I vote pro-life as well. Hey, if it weren't for the ignorant and fake Christians we'd almost be there. McCain would have put real judges on the SC whereas Obama will stack it with pro-aborts like you.
"I was slightly injured working as a volunteer escort at a women's clinic when in seminary"
A seminary student volunteering as a "deathscort" should be an oxymoron, but with liberal theologians it is to be expected.
In your bigotry you assume that all pro-lifers are like the ones you encountered.
"Either act on your convictions, or count me as less than impressed with your moral fervor. On this, as on so much else . . ."
Nice dodge from a guy who lost all credibility last week. Be careful or you'll slip up again.
I showed you how I acted on my convictions. You want to say that I must get violent to prove them. But if I do that then you'll say I'm like the bad pro-lifers who scared little Geoffrey when he was escorting the unborn to be crushed and dismembered.
You really are the poster boy for denial.
" . . . pelting her with little plastic fetuses, and some hit me, scratching up my face"
Boo-frickin'-hoo!!!! You were taking unborn human beings to be burned or hacked to death, and you are whining about scratches on your face? Where is the courage of your convictions, eh? You say women must have the "right" to abortions but get scared of people yelling at you? Sheesh.
Too bad you didn't help the women in their time of need. They are probably regretting to this day what they did. Their boyfriends and/or parents pushed many of them into having abortions. You could have directed them to a crisis pregnancy center so they could see what their options were and know there was a better way.
Sad.
Geoffrey, your argument cuts both ways. You seem to think that the Bush Administration was populated by war criminals, so I wonder what acts of violence you perpetrated to overthrow the government they ran, or what acts of violence you plan if the current administration doesn't investigate or prosecute Bush officials to the degree that you think necessary.

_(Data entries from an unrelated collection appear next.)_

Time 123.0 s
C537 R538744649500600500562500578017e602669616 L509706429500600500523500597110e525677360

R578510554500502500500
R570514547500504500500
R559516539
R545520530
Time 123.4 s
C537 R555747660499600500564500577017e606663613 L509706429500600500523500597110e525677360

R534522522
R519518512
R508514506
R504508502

And if you really thought that those who oppose gross injustice must engage in violence to display "the odd virtue of consistency," you would denigrate Martin Luther King as a coward rather than lionize him and very nearly idolize him. Your only heroes in the civil rights movement would, instead, be radicals like Malcolm X.

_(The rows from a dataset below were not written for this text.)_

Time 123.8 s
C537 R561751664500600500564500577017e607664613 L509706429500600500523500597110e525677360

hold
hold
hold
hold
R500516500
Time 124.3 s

And you're a self-described Christian who went to seminary. You should know, at least as well as other Christians, that non-believers make the same arguments against the Christian faith and that the arguments are, ultimately, lame and irrelevant to the point at hand.

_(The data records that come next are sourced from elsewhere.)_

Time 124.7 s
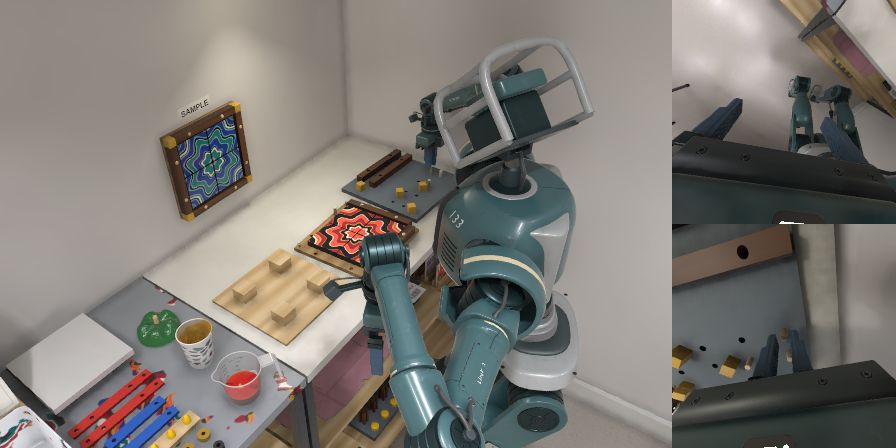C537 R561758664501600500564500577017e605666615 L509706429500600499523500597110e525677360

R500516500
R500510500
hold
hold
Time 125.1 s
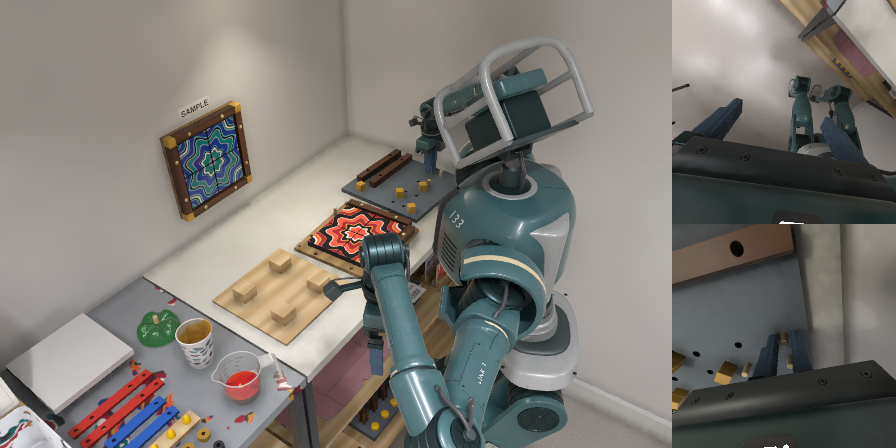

True enough, far too many Christians are far too lax in our commitment to our stated beliefs, in our efforts to conform to Christian ethics and in our efforts to evangelize -- the latter being particularly egregious, analogous to (and worse than) having a cure for leprosy and not sharing it with anyone in the leper colony around us.
But that only calls into question the conviction of the individual Christian. It does not call into question the validity of the central claims of Christianity.
You're playing games, Geoffrey.
I can only conclude that you're harping on this issue -- here, at Eric's blog, and at your own blog -- to duck the more important issue of whether abortion is immoral.
(I hope that you don't actually think this stunt is clever, much less germane to the question of the morality of abortion.)
I will ask you, for at least the third time, for your argument that abortion is morally neutral.
It is, of course, far better to be fully committed to a righteous cause than to be lukewarm, but the important question is about the cause, not the foot soldier.
You don't believe abortion is immoral. Why not? It transparently has nothing to do with our perceived hypocrisy, and it certainly shouldn't have to do with something so tangential to the central issue.
What's your argument for the moral neutrality of abortion? Let's see it.
I duck nothing. No, I do not believe for one moment that abortion is immoral. I do not believe a fetus is a human being. I do not believe that the United States government condones, permit, or sanctions mass murder.
Everyone here is ducking my question. If you believe what you say you believe, are you going to act on it or not? If so, just warn me before hand so I can put on a bullet-proof vest and duck. If not, I think you need to double-check your moral stance.
Moral neutrality? Simple. I had my gall bladder removed, because if I hadn't I might have died. Not that day, not that month, but eventually not doing so would have killed me.
Do I believe that there are those so emotionally effected by a pregnancy that they could not contemplate an abortion? Sure! Do I believe there is some transcendent moral issue involved in a surgical procedure? No.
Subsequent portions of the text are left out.